One problem with transcription is that it is rather expensive. CastingWords and SpeakerText seem to charge one or two dollars per minute for human-verified transcriptions. (Fully-automatic solutions are not ready for prime time, as the automatic transcription of these YouTube videos shows. Make sure to click the "cc" button and then "transcribe audio".) With approximately 28 lectures a semester, 75 minutes each, at 1-2 dollars per minute, we have a cost of $2000 to $4000 per semester. At this cost level, it is certainly more beneficial to hire an extra TA rather than provide the transcription of the lecture to the students.

Mining class participation 

Another thing that I would love to have is the ability to transcribe not only what the instructor said but also who are the students that contributed to the discussion, together with what they said. This would allow not only to track and quantify participation but also uncover some patterns that may not be obvious to the instructor.

For example, take a look at this diagram below, created as part of the yearly teaching evaluation that we undergo at Stern:



The diagram was created by an evaluator who sat in my class, tracked the composition of the student body, where each student was sitting in the amphitheater, how many times they raised their hand, and how many times I asked them to answer a question. (To answer the inevitable question: No, the teaching feedback is not focused only on such analyses. In my earlier years, the feedback was focused more on substantial issues, e.g., structuring lectures and discussions, encouraging participation, etc. Now, with feedback and experience, the more substantial and important issues are addressed.  So we focus on such, seemingly more superficial, but also important, stuff...)

The results? I was paying significantly more attention to the left part of the amphitheater: I asked 80% of the time students sitting in the left, and only 20% of the time I asked students on the right. Also, the percentage of female students participating in the discussion was significantly lower: 50% for male students participated, but only 21% of the female students did.

These are patterns that are hard to understand while teaching, but would be easier to find out if we had detailed transcripts of the class discussion together, potentially, with a standardized seat chart. I was also told that some universities (the rumor is about Harvard Business School) use software to track student participation.
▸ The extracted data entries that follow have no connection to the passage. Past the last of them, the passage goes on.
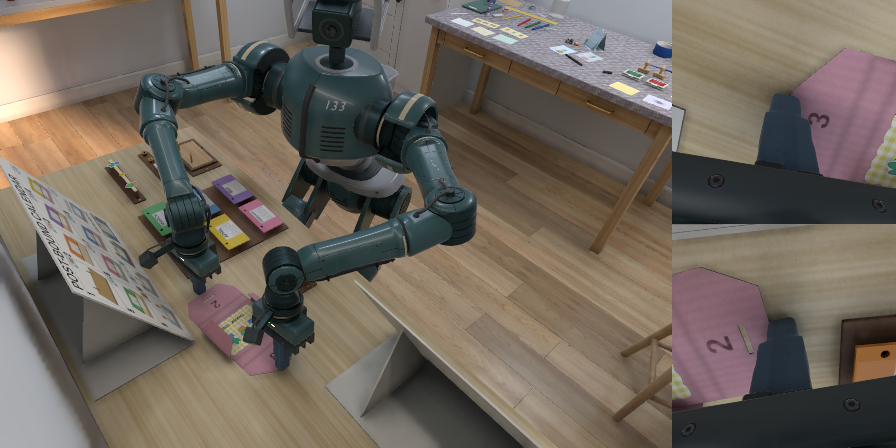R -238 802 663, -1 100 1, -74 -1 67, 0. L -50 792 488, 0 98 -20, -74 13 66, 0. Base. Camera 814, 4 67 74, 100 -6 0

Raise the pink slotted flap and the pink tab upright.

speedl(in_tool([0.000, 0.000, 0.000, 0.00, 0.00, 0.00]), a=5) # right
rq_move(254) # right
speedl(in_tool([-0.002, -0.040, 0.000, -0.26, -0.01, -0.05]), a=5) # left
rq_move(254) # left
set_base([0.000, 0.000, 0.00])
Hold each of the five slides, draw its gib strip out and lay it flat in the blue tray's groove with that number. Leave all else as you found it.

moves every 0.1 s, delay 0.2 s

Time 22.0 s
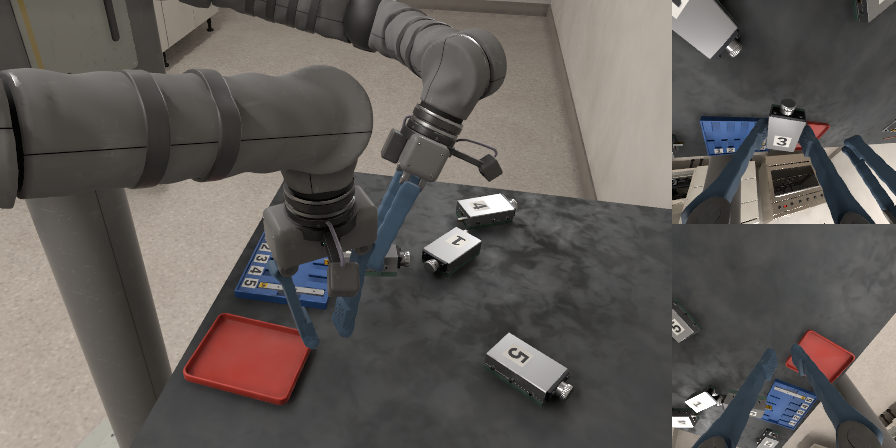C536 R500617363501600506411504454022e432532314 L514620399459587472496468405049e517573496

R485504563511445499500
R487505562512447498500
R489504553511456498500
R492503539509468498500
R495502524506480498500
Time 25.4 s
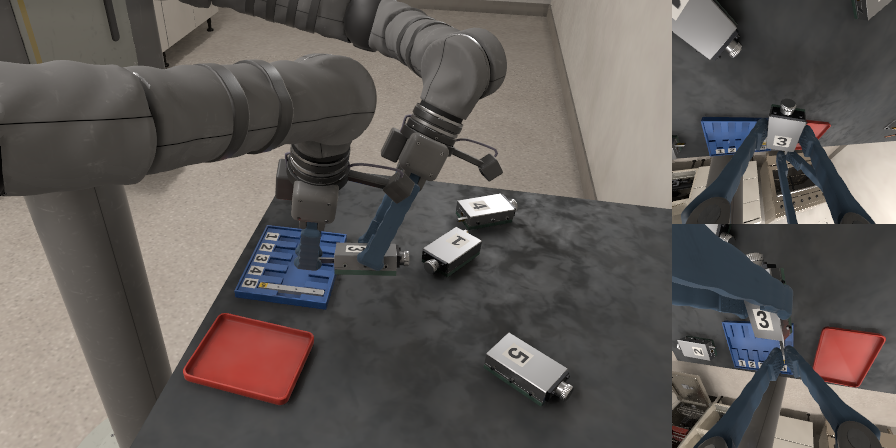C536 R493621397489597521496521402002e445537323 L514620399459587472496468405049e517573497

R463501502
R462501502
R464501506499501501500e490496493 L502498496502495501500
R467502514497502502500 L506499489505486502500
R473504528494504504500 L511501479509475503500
However, I was not able to locate any such software offerings. 

Moving forward

The ability to videotape lectures has been around for a while and is being used extensively for distance learning applications. (Columbia Engineering had a well-established distance learning program when I joined the PhD program back in 1999.) However, it was mainly a broadcast mechanism, and not a medium for providing feedback to the instructor (and even to the students who can see that they are lacking in terms of participation). 

It would be interesting to start having such technologies for providing feedback on teaching. Analytics have been changing many industries. Education has been surprisingly behind in that respect.